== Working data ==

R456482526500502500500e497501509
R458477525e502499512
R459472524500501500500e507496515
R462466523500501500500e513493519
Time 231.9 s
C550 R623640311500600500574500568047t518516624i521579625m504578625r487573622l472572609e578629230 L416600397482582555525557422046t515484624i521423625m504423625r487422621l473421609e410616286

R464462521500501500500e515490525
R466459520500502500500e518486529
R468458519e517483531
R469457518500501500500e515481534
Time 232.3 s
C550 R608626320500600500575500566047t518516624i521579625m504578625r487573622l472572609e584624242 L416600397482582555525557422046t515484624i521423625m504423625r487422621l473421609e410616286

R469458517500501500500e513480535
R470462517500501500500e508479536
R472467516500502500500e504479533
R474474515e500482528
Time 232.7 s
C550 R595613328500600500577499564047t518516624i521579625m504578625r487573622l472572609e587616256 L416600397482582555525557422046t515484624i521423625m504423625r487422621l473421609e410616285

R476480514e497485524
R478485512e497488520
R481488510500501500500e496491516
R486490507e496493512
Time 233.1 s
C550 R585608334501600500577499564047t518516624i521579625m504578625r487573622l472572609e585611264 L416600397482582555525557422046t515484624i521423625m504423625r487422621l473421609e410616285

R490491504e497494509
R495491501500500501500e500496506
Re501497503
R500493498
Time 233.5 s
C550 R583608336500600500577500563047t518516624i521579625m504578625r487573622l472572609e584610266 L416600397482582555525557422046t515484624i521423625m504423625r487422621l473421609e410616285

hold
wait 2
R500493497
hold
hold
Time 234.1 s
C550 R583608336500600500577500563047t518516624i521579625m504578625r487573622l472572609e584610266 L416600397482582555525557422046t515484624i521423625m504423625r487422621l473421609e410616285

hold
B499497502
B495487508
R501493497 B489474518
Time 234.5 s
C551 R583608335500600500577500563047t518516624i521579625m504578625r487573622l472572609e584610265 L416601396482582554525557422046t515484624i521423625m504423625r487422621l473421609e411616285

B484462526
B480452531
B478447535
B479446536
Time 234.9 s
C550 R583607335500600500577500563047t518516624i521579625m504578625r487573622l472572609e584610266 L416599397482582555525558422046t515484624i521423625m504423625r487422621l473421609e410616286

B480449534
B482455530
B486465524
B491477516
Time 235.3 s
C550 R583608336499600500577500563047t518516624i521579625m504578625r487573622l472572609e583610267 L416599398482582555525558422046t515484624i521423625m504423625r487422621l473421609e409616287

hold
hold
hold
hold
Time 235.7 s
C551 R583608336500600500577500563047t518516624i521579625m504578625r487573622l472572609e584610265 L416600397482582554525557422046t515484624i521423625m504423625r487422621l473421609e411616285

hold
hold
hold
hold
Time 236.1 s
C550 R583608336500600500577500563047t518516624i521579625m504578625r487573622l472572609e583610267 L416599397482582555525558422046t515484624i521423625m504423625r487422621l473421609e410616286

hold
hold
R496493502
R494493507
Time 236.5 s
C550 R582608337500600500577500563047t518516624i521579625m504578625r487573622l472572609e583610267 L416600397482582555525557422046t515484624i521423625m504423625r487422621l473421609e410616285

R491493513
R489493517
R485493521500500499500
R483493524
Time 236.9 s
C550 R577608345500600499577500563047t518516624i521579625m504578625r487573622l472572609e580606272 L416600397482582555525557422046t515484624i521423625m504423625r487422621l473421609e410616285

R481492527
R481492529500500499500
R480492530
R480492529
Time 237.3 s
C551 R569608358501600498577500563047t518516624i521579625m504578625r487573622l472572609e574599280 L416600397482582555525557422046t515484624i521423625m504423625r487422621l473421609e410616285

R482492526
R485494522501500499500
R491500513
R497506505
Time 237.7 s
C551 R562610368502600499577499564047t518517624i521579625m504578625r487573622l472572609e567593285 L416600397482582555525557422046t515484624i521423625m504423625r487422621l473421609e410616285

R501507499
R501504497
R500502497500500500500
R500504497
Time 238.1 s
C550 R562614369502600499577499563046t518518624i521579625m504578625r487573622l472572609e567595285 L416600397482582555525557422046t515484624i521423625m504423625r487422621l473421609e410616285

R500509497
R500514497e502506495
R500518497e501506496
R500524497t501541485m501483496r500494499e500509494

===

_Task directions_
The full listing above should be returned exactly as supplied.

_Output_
R456482526500502500500e497501509
R458477525e502499512
R459472524500501500500e507496515
R462466523500501500500e513493519
Time 231.9 s
C550 R623640311500600500574500568047t518516624i521579625m504578625r487573622l472572609e578629230 L416600397482582555525557422046t515484624i521423625m504423625r487422621l473421609e410616286

R464462521500501500500e515490525
R466459520500502500500e518486529
R468458519e517483531
R469457518500501500500e515481534
Time 232.3 s
C550 R608626320500600500575500566047t518516624i521579625m504578625r487573622l472572609e584624242 L416600397482582555525557422046t515484624i521423625m504423625r487422621l473421609e410616286

R469458517500501500500e513480535
R470462517500501500500e508479536
R472467516500502500500e504479533
R474474515e500482528
Time 232.7 s
C550 R595613328500600500577499564047t518516624i521579625m504578625r487573622l472572609e587616256 L416600397482582555525557422046t515484624i521423625m504423625r487422621l473421609e410616285

R476480514e497485524
R478485512e497488520
R481488510500501500500e496491516
R486490507e496493512
Time 233.1 s
C550 R585608334501600500577499564047t518516624i521579625m504578625r487573622l472572609e585611264 L416600397482582555525557422046t515484624i521423625m504423625r487422621l473421609e410616285

R490491504e497494509
R495491501500500501500e500496506
Re501497503
R500493498
Time 233.5 s
C550 R583608336500600500577500563047t518516624i521579625m504578625r487573622l472572609e584610266 L416600397482582555525557422046t515484624i521423625m504423625r487422621l473421609e410616285

hold
wait 2
R500493497
hold
hold
Time 234.1 s
C550 R583608336500600500577500563047t518516624i521579625m504578625r487573622l472572609e584610266 L416600397482582555525557422046t515484624i521423625m504423625r487422621l473421609e410616285

hold
B499497502
B495487508
R501493497 B489474518
Time 234.5 s
C551 R583608335500600500577500563047t518516624i521579625m504578625r487573622l472572609e584610265 L416601396482582554525557422046t515484624i521423625m504423625r487422621l473421609e411616285

B484462526
B480452531
B478447535
B479446536
Time 234.9 s
C550 R583607335500600500577500563047t518516624i521579625m504578625r487573622l472572609e584610266 L416599397482582555525558422046t515484624i521423625m504423625r487422621l473421609e410616286

B480449534
B482455530
B486465524
B491477516
Time 235.3 s
C550 R583608336499600500577500563047t518516624i521579625m504578625r487573622l472572609e583610267 L416599398482582555525558422046t515484624i521423625m504423625r487422621l473421609e409616287

hold
hold
hold
hold
Time 235.7 s
C551 R583608336500600500577500563047t518516624i521579625m504578625r487573622l472572609e584610265 L416600397482582554525557422046t515484624i521423625m504423625r487422621l473421609e411616285

hold
hold
hold
hold
Time 236.1 s
C550 R583608336500600500577500563047t518516624i521579625m504578625r487573622l472572609e583610267 L416599397482582555525558422046t515484624i521423625m504423625r487422621l473421609e410616286

hold
hold
R496493502
R494493507
Time 236.5 s
C550 R582608337500600500577500563047t518516624i521579625m504578625r487573622l472572609e583610267 L416600397482582555525557422046t515484624i521423625m504423625r487422621l473421609e410616285

R491493513
R489493517
R485493521500500499500
R483493524
Time 236.9 s
C550 R577608345500600499577500563047t518516624i521579625m504578625r487573622l472572609e580606272 L416600397482582555525557422046t515484624i521423625m504423625r487422621l473421609e410616285

R481492527
R481492529500500499500
R480492530
R480492529
Time 237.3 s
C551 R569608358501600498577500563047t518516624i521579625m504578625r487573622l472572609e574599280 L416600397482582555525557422046t515484624i521423625m504423625r487422621l473421609e410616285

R482492526
R485494522501500499500
R491500513
R497506505
Time 237.7 s
C551 R562610368502600499577499564047t518517624i521579625m504578625r487573622l472572609e567593285 L416600397482582555525557422046t515484624i521423625m504423625r487422621l473421609e410616285

R501507499
R501504497
R500502497500500500500
R500504497
Time 238.1 s
C550 R562614369502600499577499563046t518518624i521579625m504578625r487573622l472572609e567595285 L416600397482582555525557422046t515484624i521423625m504423625r487422621l473421609e410616285

R500509497
R500514497e502506495
R500518497e501506496
R500524497t501541485m501483496r500494499e500509494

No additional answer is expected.